Well, they didn’t drop me off at the foot of the mountain. Stuck in an apartment on a college campus outside of town, there was no spiritual climb to be had. My backpacker’s soul felt like it was in purgatory. But it wasn’t really, it was all a part of the spiritual lesson that would become clear to me later.


I spent that day miserable, reading and watching music videos with my cousin. He was 15 or 16 at the time and was probably equally miserable to have to “babysit” me when he could have been hanging out with his friends. Well, misery loves company, so we had that to share. By the afternoon, he asked me if I wanted to go to the gym and play basketball with his friends.

“Sure” I said. I was SO excited to DO SOMETHING. “Do girls do that here?”
“No,” he said. “But you can come”


We went down to the gym and I was so happy to get out.

His friends looked at me funny – like “What is she doing here? What was he thinking bringing a girl?” At least that is what I thought anyway. We played. They never passed me the ball. But at least I got a few runs in and I felt way better after.


I look back now in gratitude for that moment – for those days in “Purgatory.” Because the irony is that the Dalai Lama is still alive. With social media, I can read his words, and listen to his teachings. But my cousin is not. I will no longer be able to know what he thinks, or read what he has to say. I think we were both probably too young with too large an age gap and a language barrier to bond more at the time. But I think we did our best smiling and singing “Alice? Who the F!@# is Alice?!” For this I am grateful.

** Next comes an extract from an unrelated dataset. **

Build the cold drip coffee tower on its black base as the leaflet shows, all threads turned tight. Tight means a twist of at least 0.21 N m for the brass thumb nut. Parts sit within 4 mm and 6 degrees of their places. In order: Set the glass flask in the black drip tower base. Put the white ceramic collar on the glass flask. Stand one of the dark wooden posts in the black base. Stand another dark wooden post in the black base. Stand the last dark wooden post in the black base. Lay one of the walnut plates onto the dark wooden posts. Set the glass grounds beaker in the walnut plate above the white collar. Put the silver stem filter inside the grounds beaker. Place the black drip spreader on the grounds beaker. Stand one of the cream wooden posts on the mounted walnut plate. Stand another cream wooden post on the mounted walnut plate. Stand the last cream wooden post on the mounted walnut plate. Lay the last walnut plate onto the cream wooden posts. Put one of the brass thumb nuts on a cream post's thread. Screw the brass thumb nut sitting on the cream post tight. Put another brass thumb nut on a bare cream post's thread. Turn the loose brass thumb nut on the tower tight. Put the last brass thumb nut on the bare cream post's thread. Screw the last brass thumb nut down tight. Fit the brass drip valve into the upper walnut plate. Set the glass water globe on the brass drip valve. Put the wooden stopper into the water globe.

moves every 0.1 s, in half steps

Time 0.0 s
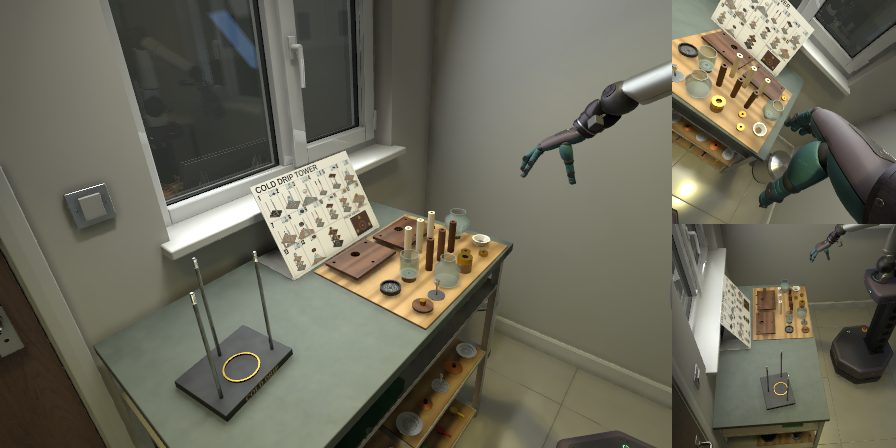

And now – it is New Years Day. I haven’t written the blog post I wanted to write. I haven’t fixed my website or changed my blog around, my house is a mess. But I am here sipping my tea, writing something, and enjoying the morning Sun.

One of my resolutions was to write more. To get back to that little girl who used to write poems and stories and dream of pursuing a life of creativity. And guess what?

Technically, I have started.


Happy New Year Everyone! Wishing you a year where we can all show compassion to ourselves and to others, to have to the strength to understand that in times when things are not working out for us, that this too shall pass, and to be grateful for all that we have.


The quotes above from the song “New Year’s Day” by U2, Album “WAR” 1983. Those were good times.